La
relación que uno mantiene con sus progenitores a lo largo de su vida va
variando y atraviesa fases de amor incondicional y armoniosa cordialidad a las
que suceden momentos de insubordinación, desobediencia y rebeldía. Con los años
te das cuenta de que, a pesar de las diferencias que os alejaron en el pasado,
los padres son el refugio al que siempre puedes volver, pase lo que pase y
hagas lo que hagas. Padres hay de todo tipo y condición, están los
despreocupados y los miedosos, los pasotas y los pesados, los que te siguen
tratando como a un crío y los que consideran que ahora eres tú el que debes
hacerte cargo de ellos. Sea como sea, al 90% les une una característica común.

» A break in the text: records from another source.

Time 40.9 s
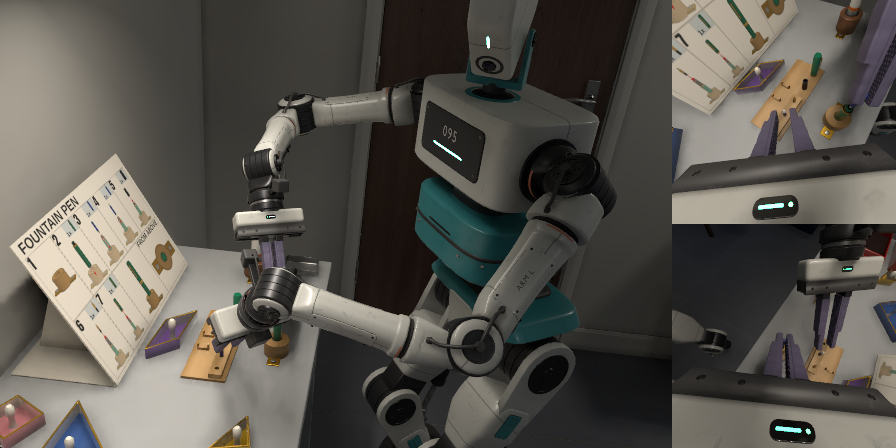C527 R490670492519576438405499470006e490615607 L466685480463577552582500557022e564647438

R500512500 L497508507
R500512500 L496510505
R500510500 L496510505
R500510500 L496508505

Una vez emancipado, cuando les llamas para ir a comer, te organizan un banquete
que supera cualquier bacanal romana.
En
los padres persiste la reminiscencia de un gen cavernícola que lucha por la
supervivencia de la prole y que provoca que cuando vamos de visita nos ceben
como al gorrino antes de la matanza. Para ellos, abandonar el nido es sinónimo
de pasar hambre. Por eso, una comida de domingo con los padres puede llegar a
competir en número de platos con el menú de degustación del extinto El Bulli.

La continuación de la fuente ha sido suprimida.